Latrocínio em Espigão do Oeste: MP denuncia suspeito por morte de empresária e roubo de joias
O Ministério Público de Rondônia (MP-RO) formalizou a denúncia contra Rubens Rebolças Soares, acusado de cometer latrocínio, sequestro, cárcere privado, tortura e fraude processual. O crime vitimou a empresária Mauzira Borges Dutra Ferreira, de 61 anos, e resultou no roubo de joias avaliadas em aproximadamente R$ 500 mil. Além da ação penal, o órgão requer uma indenização de R$ 800 mil em favor da família da vítima.
Detalhes do crime brutal na zona rural
O episódio ocorreu no dia 3 de abril, na zona rural de Espigão D'Oeste, em Rondônia. Segundo as investigações conduzidas pelas autoridades, o suspeito atraiu a vítima por meio de uma falsa negociação, simulando interesse na aquisição de joias e de um imóvel. Para conferir credibilidade à sua proposta, ele alegou ter recebido uma herança e conseguiu convencer Mauzira a marcar um encontro pessoal.

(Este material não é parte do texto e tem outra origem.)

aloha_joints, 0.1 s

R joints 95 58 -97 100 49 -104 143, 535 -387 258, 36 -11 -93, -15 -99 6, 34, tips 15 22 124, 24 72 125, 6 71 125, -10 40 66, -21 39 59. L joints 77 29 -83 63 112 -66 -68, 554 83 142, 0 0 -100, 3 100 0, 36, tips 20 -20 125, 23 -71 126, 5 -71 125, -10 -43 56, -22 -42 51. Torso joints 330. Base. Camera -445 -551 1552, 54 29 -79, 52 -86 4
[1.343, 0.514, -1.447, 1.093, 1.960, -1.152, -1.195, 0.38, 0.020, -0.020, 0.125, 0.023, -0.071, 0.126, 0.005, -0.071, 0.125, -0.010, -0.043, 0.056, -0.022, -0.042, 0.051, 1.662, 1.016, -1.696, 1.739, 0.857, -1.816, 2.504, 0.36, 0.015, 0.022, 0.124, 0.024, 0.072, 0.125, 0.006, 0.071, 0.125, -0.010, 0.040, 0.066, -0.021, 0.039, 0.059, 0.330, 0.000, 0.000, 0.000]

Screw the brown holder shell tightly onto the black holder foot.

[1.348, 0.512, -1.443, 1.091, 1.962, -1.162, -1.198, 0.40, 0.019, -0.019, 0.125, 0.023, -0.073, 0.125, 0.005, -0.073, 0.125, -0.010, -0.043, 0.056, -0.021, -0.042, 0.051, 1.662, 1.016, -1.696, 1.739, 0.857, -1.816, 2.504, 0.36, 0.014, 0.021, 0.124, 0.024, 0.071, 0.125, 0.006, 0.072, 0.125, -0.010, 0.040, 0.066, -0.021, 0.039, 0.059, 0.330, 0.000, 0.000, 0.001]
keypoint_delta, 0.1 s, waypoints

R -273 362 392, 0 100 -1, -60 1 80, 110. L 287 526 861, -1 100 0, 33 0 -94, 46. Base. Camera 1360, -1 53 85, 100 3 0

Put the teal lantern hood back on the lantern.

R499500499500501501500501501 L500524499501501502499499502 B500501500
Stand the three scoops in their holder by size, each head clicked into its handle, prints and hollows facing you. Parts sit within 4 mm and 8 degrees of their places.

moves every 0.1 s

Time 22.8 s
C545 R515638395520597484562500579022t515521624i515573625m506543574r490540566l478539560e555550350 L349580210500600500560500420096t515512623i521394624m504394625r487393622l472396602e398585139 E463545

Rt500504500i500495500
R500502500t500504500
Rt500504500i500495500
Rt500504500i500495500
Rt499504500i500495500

No dia combinado, a empresária foi levada para um local isolado, onde foi mantida em cárcere privado. Conforme a denúncia do MP-RO, ela foi submetida a agressões físicas e golpes com um objeto cortante, que atingiram órgãos vitais, incluindo o coração e os pulmões. A vítima enfrentou intenso sofrimento físico e psicológico antes de falecer, permanecendo vendada e privada de sua liberdade durante o cativeiro.
Laudo pericial e tentativa de ocultação de provas
O laudo pericial apontou que a causa da morte foi choque hemorrágico decorrente de uma perfuração no coração. Após o crime, o acusado, que atualmente se encontra preso, subtraiu joias, documentos pessoais e o celular da vítima, com o valor total dos bens roubados estimado em cerca de R$ 500 mil.

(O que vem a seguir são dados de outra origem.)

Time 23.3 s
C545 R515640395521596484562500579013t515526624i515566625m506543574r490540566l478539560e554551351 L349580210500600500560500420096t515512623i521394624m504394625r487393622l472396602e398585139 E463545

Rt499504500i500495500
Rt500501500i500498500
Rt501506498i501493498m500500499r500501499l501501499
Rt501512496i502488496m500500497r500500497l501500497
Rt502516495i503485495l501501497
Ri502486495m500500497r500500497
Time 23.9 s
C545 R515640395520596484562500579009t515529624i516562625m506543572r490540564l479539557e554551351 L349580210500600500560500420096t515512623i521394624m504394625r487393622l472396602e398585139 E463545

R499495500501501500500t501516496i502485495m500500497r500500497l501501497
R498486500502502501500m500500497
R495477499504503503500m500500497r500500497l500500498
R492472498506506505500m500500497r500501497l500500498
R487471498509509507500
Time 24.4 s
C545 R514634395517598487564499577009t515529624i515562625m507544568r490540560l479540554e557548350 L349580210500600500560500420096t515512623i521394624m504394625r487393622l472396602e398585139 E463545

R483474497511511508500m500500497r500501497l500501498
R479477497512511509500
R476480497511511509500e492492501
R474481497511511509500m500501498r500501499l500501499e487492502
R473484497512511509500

Em uma tentativa de dificultar as investigações e destruir evidências, o suspeito incendiou o veículo pertencente a Mauzira. Essa ação foi interpretada pelo Ministério Público como uma manobra para obstruir o trabalho da polícia e da perícia técnica.
Contexto legal e próximos passos
A denúncia abrange múltiplas tipificações criminais, refletindo a gravidade dos atos cometidos. O MP-RO enfatiza a necessidade de justiça não apenas por meio da condenação criminal, mas também através da reparação financeira à família, que sofreu uma perda irreparável. O caso segue sob análise judicial, com expectativa de que os procedimentos legais avancem para garantir a responsabilização do acusado.
Este crime chocou a comunidade local e reacendeu discussões sobre segurança pública em áreas rurais, destacando a importância de medidas preventivas e de investigações eficazes para combater a violência.